In the 2024 season, White helped the Patriots to a Week 1 victory on the road in Cincinnati Bengals with 2.5 sacks on quarterback Joe Burrow. Along with White's 2.5 sacks, he had four total tackles, two tackles for a loss, and three quarterback hits.

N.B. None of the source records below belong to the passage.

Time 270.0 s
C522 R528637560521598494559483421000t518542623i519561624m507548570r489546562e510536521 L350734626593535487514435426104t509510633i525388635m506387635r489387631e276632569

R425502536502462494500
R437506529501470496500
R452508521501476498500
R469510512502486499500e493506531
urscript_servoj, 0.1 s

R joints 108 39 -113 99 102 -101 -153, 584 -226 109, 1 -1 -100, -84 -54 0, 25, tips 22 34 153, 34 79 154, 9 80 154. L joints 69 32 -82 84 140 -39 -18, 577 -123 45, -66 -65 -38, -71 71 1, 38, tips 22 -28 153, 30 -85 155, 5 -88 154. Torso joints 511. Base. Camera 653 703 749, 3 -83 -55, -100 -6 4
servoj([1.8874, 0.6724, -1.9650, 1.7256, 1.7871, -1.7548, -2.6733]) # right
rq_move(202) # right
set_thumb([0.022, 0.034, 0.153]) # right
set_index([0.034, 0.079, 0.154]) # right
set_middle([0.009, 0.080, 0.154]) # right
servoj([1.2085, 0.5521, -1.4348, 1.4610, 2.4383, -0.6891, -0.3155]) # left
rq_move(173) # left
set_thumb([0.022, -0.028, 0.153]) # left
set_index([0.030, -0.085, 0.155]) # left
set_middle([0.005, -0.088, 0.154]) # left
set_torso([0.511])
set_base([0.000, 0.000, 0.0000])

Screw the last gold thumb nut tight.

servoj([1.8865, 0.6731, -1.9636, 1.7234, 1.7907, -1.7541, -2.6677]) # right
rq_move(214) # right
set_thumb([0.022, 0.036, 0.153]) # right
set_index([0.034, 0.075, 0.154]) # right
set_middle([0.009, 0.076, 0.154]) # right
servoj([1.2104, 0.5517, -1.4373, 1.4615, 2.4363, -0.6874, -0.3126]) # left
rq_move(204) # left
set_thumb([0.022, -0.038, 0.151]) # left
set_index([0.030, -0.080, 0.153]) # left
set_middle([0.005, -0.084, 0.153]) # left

=== San Francisco 49ers ===
On October 29, 2025, White and a conditional 2026 seventh-round pick were traded to the San Francisco 49ers in exchange for a 2026 sixth-round pick.

==NFL career statistics==

Legend
| Bold | Career high |

===Regular season===

Year: Team; Games; Tackles; Interceptions; Fumbles
GP: GS; Cmb; Solo; Ast; Sck; TFL; Int; Yds; Avg; Lng; TD; PD; FF; Fum; FR; Yds; TD
2023: NE; 16; 4; 26; 12; 14; 1.0; 3; 0; 0; 0.0; 0; 0; 3; 0; 0; 0; 0; 0
2024: NE; 17; 13; 56; 31; 25; 5.0; 7; 0; 0; 0.0; 0; 0; 5; 2; 0; 0; 0; 0
2025: NE; 5; 1; 6; 2; 4; 0.0; 0; 0; 0; 0.0; 0; 0; 0; 0; 0; 0; 0; 0
SF: 9; 2; 12; 5; 7; 1.5; 2; 0; 0; 0.0; 0; 0; 1; 0; 0; 1; 0; 0
Career: 47; 20; 100; 50; 50; 7.5; 0; 0; 0; 0.0; 0; 0; 9; 2; 0; 1; 0; 0

===Postseason===

Year: Team; Games; Tackles; Interceptions; Fumbles
GP: GS; Cmb; Solo; Ast; Sck; TFL; Int; Yds; Avg; Lng; TD; PD; FF; Fum; FR; Yds; TD
2025: SF; 2; 0; 4; 2; 2; 1.0; 1; 0; 0; 0.0; 0; 0; 0; 0; 0; 0; 0; 0
Career: 2; 0; 4; 2; 2; 1.0; 1; 0; 0; 0.0; 0; 0; 0; 0; 0; 0; 0; 0

==Personal life==
On February 9, 2026, while attending a Super Bowl LX party in San Francisco, White had a disagreement with prominent rapper Lil Baby resulting in White being shot in the ankle and received emergency surgery the same day. He is expected to make a full recovery.